Philadelphia air quality weakened by West Coast and Canadian wildfire smoke
Earlier this week, Philadelphia’s air quality was worse than Los Angeles, San Francisco and Portland — all cities closest to where the wildfires are raging.
Wildfire smoke coming in from the American West Coast and Canada has settled over the Eastern seaboard, worsening Philadelphia’s air quality. Residents of affected areas should take note of safety warnings to protect themselves, family members, and others.
Air quality warnings were first in code orange — unhealthy conditions for sensitive groups — but earlier this week, warnings advanced to code red, categorizing the air quality as unhealthy for all groups.
Since hitting code red, the city’s air quality has improved, but the persistent threat of burning wildfires leaves room for another step back in the process.
While particularly vulnerable groups should take precautions where needed, all residents should note the smoke’s potential effects to more easily identify if you or someone you know is affected.
Wildfire smoke can create potential breathing problems, even temporarily, for healthy groups.
People who should specifically consider precaution are people with asthma, chronic obtrusive pulmonary disease, and lung and heart disease. Pregnant people, young children, the elderly, and people who identify as having a lower-socioeconomic status, should heed precautions, too, according to experts.
In more extreme scenarios, exposure to wildfire smoke can cause the hospitalization or death of vulnerable people. Public health officials believe long-term effects of smoke exposure could include decreased lung function, a weakened immune system, and a higher risk of flu infection.

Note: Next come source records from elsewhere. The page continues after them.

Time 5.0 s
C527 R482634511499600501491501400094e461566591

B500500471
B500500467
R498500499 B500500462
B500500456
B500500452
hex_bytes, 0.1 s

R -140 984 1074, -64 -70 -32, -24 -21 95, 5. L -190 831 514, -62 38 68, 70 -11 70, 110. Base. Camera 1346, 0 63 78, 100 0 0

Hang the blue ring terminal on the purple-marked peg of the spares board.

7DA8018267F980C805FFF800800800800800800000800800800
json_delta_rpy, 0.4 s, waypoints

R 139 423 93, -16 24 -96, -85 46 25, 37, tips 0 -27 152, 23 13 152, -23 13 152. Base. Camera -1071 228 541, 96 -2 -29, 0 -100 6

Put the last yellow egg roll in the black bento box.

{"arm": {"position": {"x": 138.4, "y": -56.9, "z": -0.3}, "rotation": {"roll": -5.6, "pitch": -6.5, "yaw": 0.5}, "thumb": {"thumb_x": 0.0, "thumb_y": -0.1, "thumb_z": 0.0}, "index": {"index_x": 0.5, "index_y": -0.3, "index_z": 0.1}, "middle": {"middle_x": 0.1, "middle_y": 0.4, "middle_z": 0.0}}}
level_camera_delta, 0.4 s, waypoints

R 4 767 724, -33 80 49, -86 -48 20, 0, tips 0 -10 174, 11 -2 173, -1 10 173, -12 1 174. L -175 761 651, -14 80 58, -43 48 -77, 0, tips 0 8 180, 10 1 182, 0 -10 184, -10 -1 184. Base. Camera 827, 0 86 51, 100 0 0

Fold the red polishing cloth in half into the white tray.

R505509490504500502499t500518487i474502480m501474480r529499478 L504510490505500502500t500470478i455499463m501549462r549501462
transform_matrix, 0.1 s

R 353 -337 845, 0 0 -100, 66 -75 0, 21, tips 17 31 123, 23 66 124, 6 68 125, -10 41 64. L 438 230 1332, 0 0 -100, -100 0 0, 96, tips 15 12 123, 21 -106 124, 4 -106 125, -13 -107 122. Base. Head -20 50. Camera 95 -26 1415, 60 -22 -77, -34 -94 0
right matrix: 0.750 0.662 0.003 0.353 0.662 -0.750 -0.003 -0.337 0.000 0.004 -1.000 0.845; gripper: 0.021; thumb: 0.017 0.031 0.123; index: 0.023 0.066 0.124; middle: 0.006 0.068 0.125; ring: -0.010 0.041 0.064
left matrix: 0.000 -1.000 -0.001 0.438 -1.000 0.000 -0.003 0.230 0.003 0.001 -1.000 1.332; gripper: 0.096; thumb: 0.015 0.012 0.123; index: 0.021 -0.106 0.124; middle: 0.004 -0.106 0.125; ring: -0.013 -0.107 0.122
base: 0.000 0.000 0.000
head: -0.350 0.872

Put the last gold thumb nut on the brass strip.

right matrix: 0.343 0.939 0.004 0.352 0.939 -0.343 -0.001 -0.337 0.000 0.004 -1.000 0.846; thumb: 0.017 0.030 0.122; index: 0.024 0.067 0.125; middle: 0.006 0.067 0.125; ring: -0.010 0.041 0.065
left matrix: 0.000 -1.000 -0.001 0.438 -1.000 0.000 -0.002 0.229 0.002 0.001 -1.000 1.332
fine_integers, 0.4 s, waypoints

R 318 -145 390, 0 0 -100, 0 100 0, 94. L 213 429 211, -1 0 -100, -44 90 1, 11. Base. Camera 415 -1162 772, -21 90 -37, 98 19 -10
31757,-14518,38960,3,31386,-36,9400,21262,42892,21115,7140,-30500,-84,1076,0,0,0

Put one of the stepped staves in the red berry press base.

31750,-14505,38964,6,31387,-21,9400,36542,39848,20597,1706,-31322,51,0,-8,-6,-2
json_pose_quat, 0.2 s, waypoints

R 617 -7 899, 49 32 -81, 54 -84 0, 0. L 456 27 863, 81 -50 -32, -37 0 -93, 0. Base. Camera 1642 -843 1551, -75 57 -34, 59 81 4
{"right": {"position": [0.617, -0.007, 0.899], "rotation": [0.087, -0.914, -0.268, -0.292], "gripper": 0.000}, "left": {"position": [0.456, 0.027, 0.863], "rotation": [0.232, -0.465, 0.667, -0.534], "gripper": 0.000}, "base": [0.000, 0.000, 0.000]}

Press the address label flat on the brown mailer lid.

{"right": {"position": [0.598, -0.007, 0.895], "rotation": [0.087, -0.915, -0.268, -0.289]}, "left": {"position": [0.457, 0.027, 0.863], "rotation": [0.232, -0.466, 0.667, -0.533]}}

Health officials say it is important to watch out for air quality warnings, and to avoid the outdoors if advised. Closing doors and windows, and running air filters can manage the quality of indoor air.
Face masks are also being recommended as protective devices.
Note also that air quality is subject to change, and many variables should be taken into account such as local weather and the state of the wildfires.
Other places outside of the West Coast regions have also seen weakened air quality. Smoke from wildfires has reached New York City, New Jersey, and Washington D.C., in addition to Pennsylvania.
Sheryl Magzamen, a professor of epidemiology at Colorado State University, said that wildfire smoke and its effects will likely be a mainstay of Summer seasons going forward. The intensity of fires and current air direction often determine the travel routes of wildfire smoke.
The wildfire smoke is traveling upwards of 3,000 miles, and coming in from California, Oregon, and Montana. From Canada, smoke is traveling from Ontario and Manitoba. Wildfire smoke can travel to high-level atmospheres and later dissipate itself across long distances, disproportionately affecting down-wind communities.
Wildfire smoke can worsen in quality depending on the distance it travels. The denser the smoke, the more capable it is of traveling a far distance.
This is why Philadelphia has been so affected. The city is a particularly far distance away from the wildfires, but since it is a down-wind community, a dense smoke has naturally settled.
The smoke’s ability to settle in Philly makes the city an alarming target, as many residents may not foresee the effects of wildfires so far away.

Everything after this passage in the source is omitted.